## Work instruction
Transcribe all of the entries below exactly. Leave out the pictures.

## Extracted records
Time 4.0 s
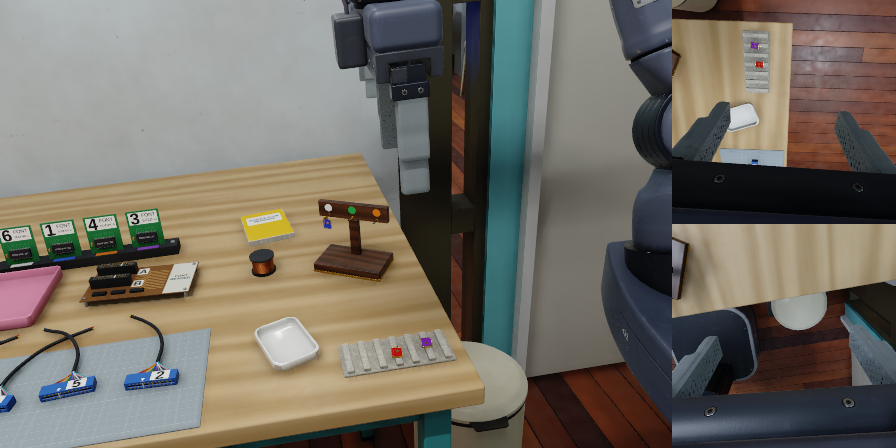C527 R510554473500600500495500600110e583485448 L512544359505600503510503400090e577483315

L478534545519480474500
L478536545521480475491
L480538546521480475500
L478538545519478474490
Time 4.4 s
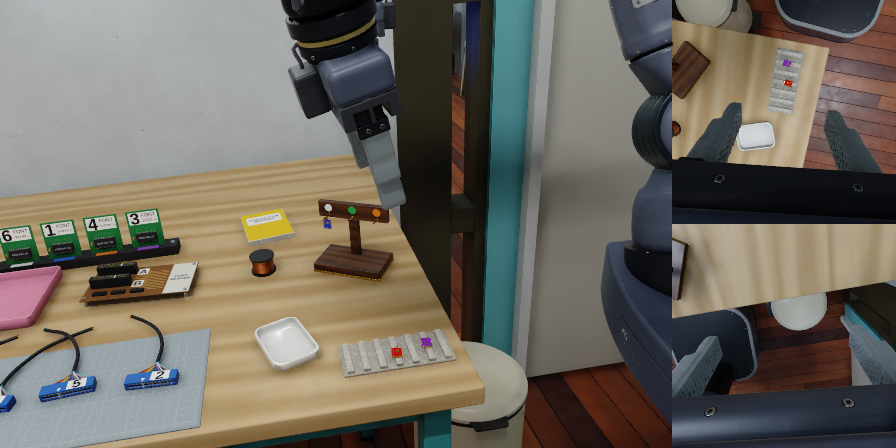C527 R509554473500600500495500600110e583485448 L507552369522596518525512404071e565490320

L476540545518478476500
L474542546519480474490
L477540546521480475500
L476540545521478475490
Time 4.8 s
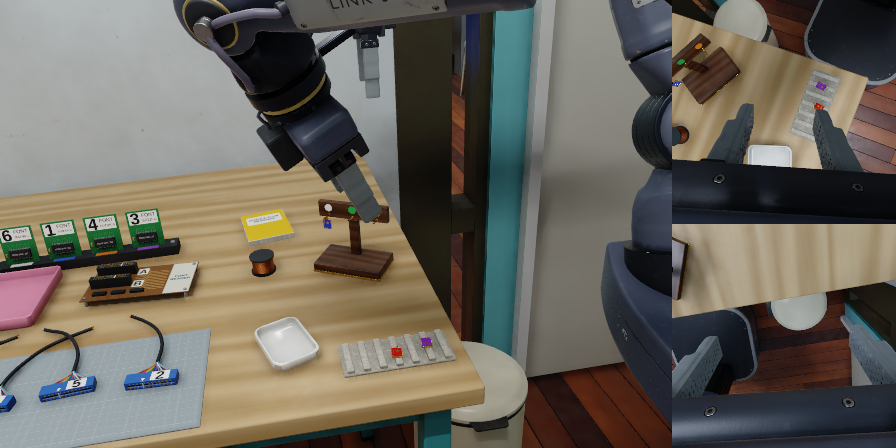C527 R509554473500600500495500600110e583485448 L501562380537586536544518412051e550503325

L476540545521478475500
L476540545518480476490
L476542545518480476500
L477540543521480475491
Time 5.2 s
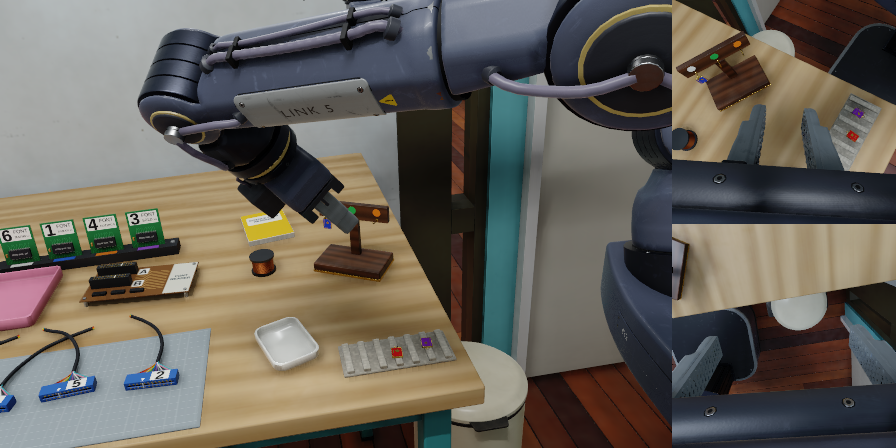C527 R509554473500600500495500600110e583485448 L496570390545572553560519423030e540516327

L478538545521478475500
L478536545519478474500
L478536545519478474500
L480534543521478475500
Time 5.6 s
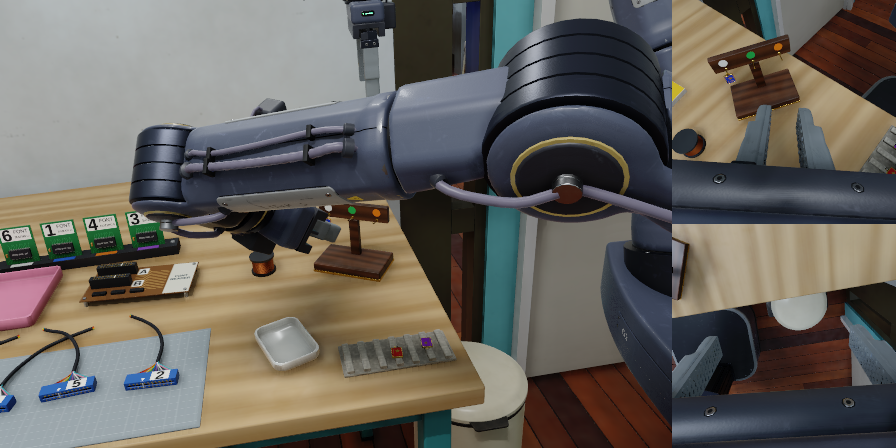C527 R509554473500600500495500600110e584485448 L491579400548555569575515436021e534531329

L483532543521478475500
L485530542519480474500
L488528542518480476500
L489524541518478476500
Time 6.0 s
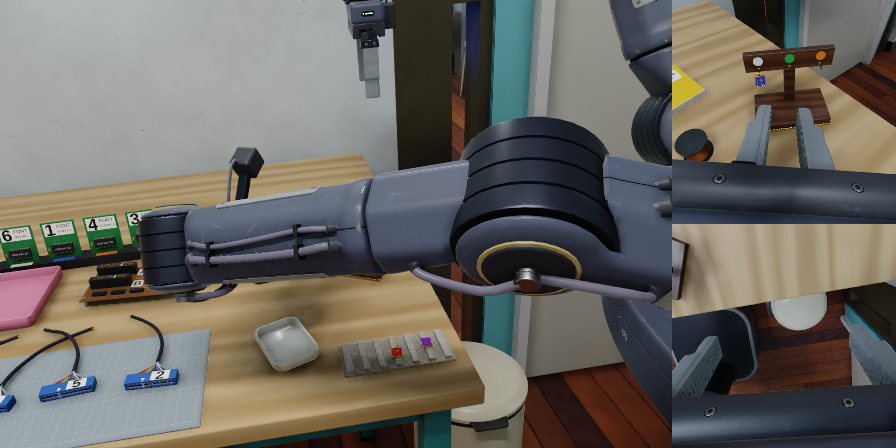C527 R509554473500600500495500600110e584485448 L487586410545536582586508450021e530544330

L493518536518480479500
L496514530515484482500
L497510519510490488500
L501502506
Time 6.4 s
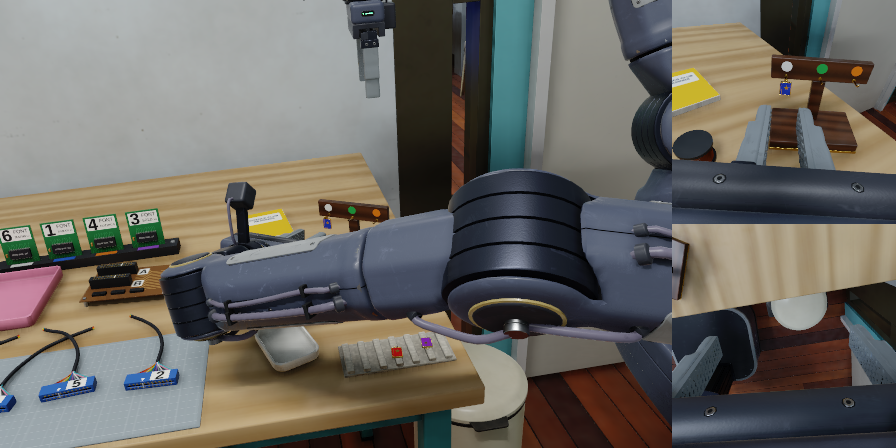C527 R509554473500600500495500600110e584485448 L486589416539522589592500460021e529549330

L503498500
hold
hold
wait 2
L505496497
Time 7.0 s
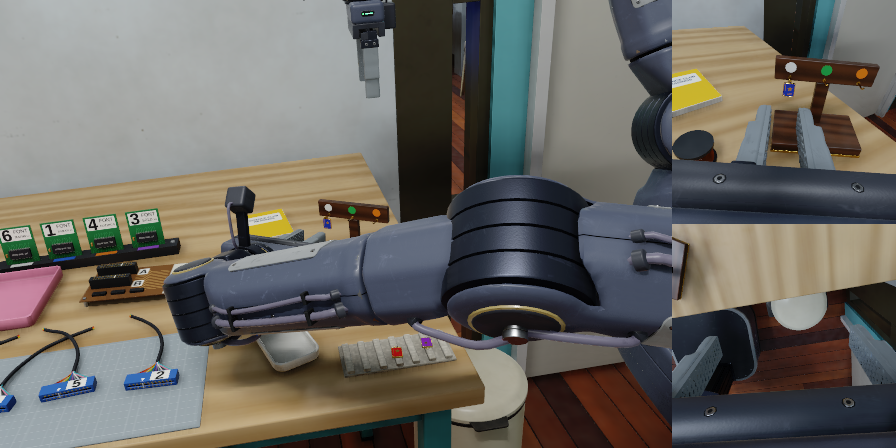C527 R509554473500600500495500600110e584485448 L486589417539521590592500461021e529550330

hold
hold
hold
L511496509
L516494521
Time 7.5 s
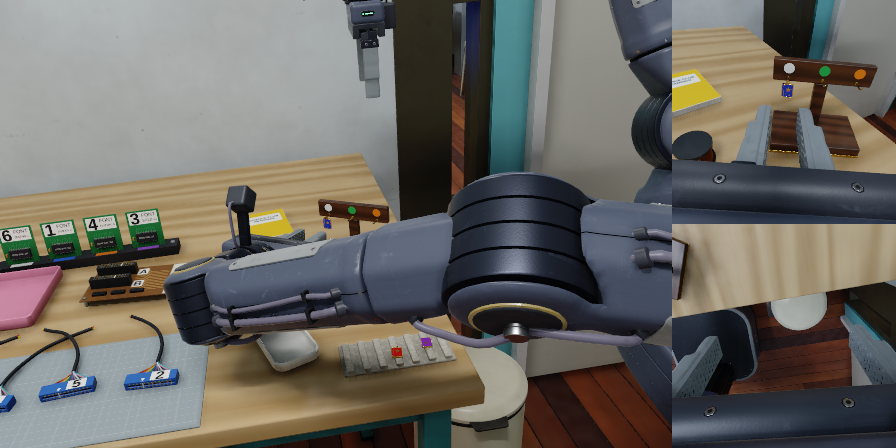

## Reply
Time 4.0 s
C527 R510554473500600500495500600110e583485448 L512544359505600503510503400090e577483315

L478534545519480474500
L478536545521480475491
L480538546521480475500
L478538545519478474490
Time 4.4 s
C527 R509554473500600500495500600110e583485448 L507552369522596518525512404071e565490320

L476540545518478476500
L474542546519480474490
L477540546521480475500
L476540545521478475490
Time 4.8 s
C527 R509554473500600500495500600110e583485448 L501562380537586536544518412051e550503325

L476540545521478475500
L476540545518480476490
L476542545518480476500
L477540543521480475491
Time 5.2 s
C527 R509554473500600500495500600110e583485448 L496570390545572553560519423030e540516327

L478538545521478475500
L478536545519478474500
L478536545519478474500
L480534543521478475500
Time 5.6 s
C527 R509554473500600500495500600110e584485448 L491579400548555569575515436021e534531329

L483532543521478475500
L485530542519480474500
L488528542518480476500
L489524541518478476500
Time 6.0 s
C527 R509554473500600500495500600110e584485448 L487586410545536582586508450021e530544330

L493518536518480479500
L496514530515484482500
L497510519510490488500
L501502506
Time 6.4 s
C527 R509554473500600500495500600110e584485448 L486589416539522589592500460021e529549330

L503498500
hold
hold
wait 2
L505496497
Time 7.0 s
C527 R509554473500600500495500600110e584485448 L486589417539521590592500461021e529550330

hold
hold
hold
L511496509
L516494521
Time 7.5 s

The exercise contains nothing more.